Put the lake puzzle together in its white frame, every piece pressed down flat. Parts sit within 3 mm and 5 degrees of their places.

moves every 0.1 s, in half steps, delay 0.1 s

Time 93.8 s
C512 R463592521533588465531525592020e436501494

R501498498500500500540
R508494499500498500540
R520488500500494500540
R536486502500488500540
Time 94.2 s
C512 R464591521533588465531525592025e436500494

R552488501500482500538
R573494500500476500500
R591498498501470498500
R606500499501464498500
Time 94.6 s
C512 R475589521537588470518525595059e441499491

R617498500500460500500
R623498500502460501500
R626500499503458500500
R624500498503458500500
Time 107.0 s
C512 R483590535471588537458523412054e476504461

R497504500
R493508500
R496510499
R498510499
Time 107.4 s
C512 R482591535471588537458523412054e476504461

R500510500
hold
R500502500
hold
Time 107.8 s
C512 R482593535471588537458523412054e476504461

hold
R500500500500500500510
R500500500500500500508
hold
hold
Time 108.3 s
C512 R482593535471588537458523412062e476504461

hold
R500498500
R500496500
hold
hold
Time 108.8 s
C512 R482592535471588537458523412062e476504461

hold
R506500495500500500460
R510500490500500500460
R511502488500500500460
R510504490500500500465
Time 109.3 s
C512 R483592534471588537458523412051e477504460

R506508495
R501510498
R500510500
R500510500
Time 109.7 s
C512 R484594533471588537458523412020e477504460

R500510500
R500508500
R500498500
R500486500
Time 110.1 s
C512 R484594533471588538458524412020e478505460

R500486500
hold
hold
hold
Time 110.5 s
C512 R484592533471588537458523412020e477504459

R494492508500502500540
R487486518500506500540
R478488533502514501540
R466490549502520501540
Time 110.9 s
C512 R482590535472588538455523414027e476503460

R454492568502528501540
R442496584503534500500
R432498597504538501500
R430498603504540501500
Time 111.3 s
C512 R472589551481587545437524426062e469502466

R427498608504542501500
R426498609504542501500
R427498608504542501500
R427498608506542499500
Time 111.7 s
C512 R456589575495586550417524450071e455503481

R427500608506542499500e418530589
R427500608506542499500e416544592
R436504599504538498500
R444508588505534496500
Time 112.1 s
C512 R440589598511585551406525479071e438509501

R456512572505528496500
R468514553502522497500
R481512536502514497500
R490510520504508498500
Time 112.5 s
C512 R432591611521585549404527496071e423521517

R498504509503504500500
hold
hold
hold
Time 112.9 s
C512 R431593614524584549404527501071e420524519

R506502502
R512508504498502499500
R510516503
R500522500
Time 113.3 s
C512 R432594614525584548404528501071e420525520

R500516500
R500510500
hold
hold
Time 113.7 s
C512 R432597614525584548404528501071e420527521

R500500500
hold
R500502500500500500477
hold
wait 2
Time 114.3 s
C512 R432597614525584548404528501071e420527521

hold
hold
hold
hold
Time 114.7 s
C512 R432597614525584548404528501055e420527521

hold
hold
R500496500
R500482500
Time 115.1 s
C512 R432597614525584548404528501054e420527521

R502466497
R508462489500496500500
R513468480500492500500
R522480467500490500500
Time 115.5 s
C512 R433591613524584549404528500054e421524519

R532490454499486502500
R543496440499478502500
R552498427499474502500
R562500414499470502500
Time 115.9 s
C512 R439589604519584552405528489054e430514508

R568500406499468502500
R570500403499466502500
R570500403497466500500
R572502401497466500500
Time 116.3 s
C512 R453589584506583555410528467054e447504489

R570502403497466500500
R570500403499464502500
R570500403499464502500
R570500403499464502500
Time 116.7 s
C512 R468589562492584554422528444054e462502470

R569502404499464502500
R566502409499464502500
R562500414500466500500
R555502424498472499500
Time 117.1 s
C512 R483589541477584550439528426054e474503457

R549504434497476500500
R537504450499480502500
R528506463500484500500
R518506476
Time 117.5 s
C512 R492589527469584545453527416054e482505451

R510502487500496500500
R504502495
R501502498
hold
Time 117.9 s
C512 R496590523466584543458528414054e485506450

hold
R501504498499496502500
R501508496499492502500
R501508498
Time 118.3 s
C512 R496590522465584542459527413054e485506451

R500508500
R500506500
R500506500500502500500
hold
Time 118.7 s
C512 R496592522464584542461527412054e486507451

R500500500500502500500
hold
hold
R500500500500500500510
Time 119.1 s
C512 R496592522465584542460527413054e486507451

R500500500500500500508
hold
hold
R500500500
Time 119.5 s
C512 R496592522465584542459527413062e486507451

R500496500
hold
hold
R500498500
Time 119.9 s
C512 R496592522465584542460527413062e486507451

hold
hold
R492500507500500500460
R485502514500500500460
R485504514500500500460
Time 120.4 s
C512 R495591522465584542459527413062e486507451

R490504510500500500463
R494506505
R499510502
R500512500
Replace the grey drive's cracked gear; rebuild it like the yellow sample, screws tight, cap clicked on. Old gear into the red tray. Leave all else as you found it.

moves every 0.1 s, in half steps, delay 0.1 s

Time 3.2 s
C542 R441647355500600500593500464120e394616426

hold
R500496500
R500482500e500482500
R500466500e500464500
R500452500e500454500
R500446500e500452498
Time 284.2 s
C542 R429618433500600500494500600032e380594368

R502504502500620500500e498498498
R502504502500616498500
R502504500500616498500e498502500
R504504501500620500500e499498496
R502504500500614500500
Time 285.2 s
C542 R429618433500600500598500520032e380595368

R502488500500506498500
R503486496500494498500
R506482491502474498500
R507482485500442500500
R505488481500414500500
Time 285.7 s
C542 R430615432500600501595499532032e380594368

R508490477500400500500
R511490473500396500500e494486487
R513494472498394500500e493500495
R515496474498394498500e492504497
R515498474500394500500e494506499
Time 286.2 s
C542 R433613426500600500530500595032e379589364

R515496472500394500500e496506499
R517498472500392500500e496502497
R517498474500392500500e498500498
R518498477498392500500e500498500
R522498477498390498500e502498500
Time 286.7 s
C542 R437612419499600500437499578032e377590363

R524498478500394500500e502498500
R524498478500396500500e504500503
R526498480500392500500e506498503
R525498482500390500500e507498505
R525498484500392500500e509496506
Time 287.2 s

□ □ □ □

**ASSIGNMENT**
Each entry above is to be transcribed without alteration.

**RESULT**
Put the lake puzzle together in its white frame, every piece pressed down flat. Parts sit within 3 mm and 5 degrees of their places.

moves every 0.1 s, in half steps, delay 0.1 s

Time 93.8 s
C512 R463592521533588465531525592020e436501494

R501498498500500500540
R508494499500498500540
R520488500500494500540
R536486502500488500540
Time 94.2 s
C512 R464591521533588465531525592025e436500494

R552488501500482500538
R573494500500476500500
R591498498501470498500
R606500499501464498500
Time 94.6 s
C512 R475589521537588470518525595059e441499491

R617498500500460500500
R623498500502460501500
R626500499503458500500
R624500498503458500500
Time 107.0 s
C512 R483590535471588537458523412054e476504461

R497504500
R493508500
R496510499
R498510499
Time 107.4 s
C512 R482591535471588537458523412054e476504461

R500510500
hold
R500502500
hold
Time 107.8 s
C512 R482593535471588537458523412054e476504461

hold
R500500500500500500510
R500500500500500500508
hold
hold
Time 108.3 s
C512 R482593535471588537458523412062e476504461

hold
R500498500
R500496500
hold
hold
Time 108.8 s
C512 R482592535471588537458523412062e476504461

hold
R506500495500500500460
R510500490500500500460
R511502488500500500460
R510504490500500500465
Time 109.3 s
C512 R483592534471588537458523412051e477504460

R506508495
R501510498
R500510500
R500510500
Time 109.7 s
C512 R484594533471588537458523412020e477504460

R500510500
R500508500
R500498500
R500486500
Time 110.1 s
C512 R484594533471588538458524412020e478505460

R500486500
hold
hold
hold
Time 110.5 s
C512 R484592533471588537458523412020e477504459

R494492508500502500540
R487486518500506500540
R478488533502514501540
R466490549502520501540
Time 110.9 s
C512 R482590535472588538455523414027e476503460

R454492568502528501540
R442496584503534500500
R432498597504538501500
R430498603504540501500
Time 111.3 s
C512 R472589551481587545437524426062e469502466

R427498608504542501500
R426498609504542501500
R427498608504542501500
R427498608506542499500
Time 111.7 s
C512 R456589575495586550417524450071e455503481

R427500608506542499500e418530589
R427500608506542499500e416544592
R436504599504538498500
R444508588505534496500
Time 112.1 s
C512 R440589598511585551406525479071e438509501

R456512572505528496500
R468514553502522497500
R481512536502514497500
R490510520504508498500
Time 112.5 s
C512 R432591611521585549404527496071e423521517

R498504509503504500500
hold
hold
hold
Time 112.9 s
C512 R431593614524584549404527501071e420524519

R506502502
R512508504498502499500
R510516503
R500522500
Time 113.3 s
C512 R432594614525584548404528501071e420525520

R500516500
R500510500
hold
hold
Time 113.7 s
C512 R432597614525584548404528501071e420527521

R500500500
hold
R500502500500500500477
hold
wait 2
Time 114.3 s
C512 R432597614525584548404528501071e420527521

hold
hold
hold
hold
Time 114.7 s
C512 R432597614525584548404528501055e420527521

hold
hold
R500496500
R500482500
Time 115.1 s
C512 R432597614525584548404528501054e420527521

R502466497
R508462489500496500500
R513468480500492500500
R522480467500490500500
Time 115.5 s
C512 R433591613524584549404528500054e421524519

R532490454499486502500
R543496440499478502500
R552498427499474502500
R562500414499470502500
Time 115.9 s
C512 R439589604519584552405528489054e430514508

R568500406499468502500
R570500403499466502500
R570500403497466500500
R572502401497466500500
Time 116.3 s
C512 R453589584506583555410528467054e447504489

R570502403497466500500
R570500403499464502500
R570500403499464502500
R570500403499464502500
Time 116.7 s
C512 R468589562492584554422528444054e462502470

R569502404499464502500
R566502409499464502500
R562500414500466500500
R555502424498472499500
Time 117.1 s
C512 R483589541477584550439528426054e474503457

R549504434497476500500
R537504450499480502500
R528506463500484500500
R518506476
Time 117.5 s
C512 R492589527469584545453527416054e482505451

R510502487500496500500
R504502495
R501502498
hold
Time 117.9 s
C512 R496590523466584543458528414054e485506450

hold
R501504498499496502500
R501508496499492502500
R501508498
Time 118.3 s
C512 R496590522465584542459527413054e485506451

R500508500
R500506500
R500506500500502500500
hold
Time 118.7 s
C512 R496592522464584542461527412054e486507451

R500500500500502500500
hold
hold
R500500500500500500510
Time 119.1 s
C512 R496592522465584542460527413054e486507451

R500500500500500500508
hold
hold
R500500500
Time 119.5 s
C512 R496592522465584542459527413062e486507451

R500496500
hold
hold
R500498500
Time 119.9 s
C512 R496592522465584542460527413062e486507451

hold
hold
R492500507500500500460
R485502514500500500460
R485504514500500500460
Time 120.4 s
C512 R495591522465584542459527413062e486507451

R490504510500500500463
R494506505
R499510502
R500512500
Replace the grey drive's cracked gear; rebuild it like the yellow sample, screws tight, cap clicked on. Old gear into the red tray. Leave all else as you found it.

moves every 0.1 s, in half steps, delay 0.1 s

Time 3.2 s
C542 R441647355500600500593500464120e394616426

hold
R500496500
R500482500e500482500
R500466500e500464500
R500452500e500454500
R500446500e500452498
Time 284.2 s
C542 R429618433500600500494500600032e380594368

R502504502500620500500e498498498
R502504502500616498500
R502504500500616498500e498502500
R504504501500620500500e499498496
R502504500500614500500
Time 285.2 s
C542 R429618433500600500598500520032e380595368

R502488500500506498500
R503486496500494498500
R506482491502474498500
R507482485500442500500
R505488481500414500500
Time 285.7 s
C542 R430615432500600501595499532032e380594368

R508490477500400500500
R511490473500396500500e494486487
R513494472498394500500e493500495
R515496474498394498500e492504497
R515498474500394500500e494506499
Time 286.2 s
C542 R433613426500600500530500595032e379589364

R515496472500394500500e496506499
R517498472500392500500e496502497
R517498474500392500500e498500498
R518498477498392500500e500498500
R522498477498390498500e502498500
Time 286.7 s
C542 R437612419499600500437499578032e377590363

R524498478500394500500e502498500
R524498478500396500500e504500503
R526498480500392500500e506498503
R525498482500390500500e507498505
R525498484500392500500e509496506
Time 287.2 s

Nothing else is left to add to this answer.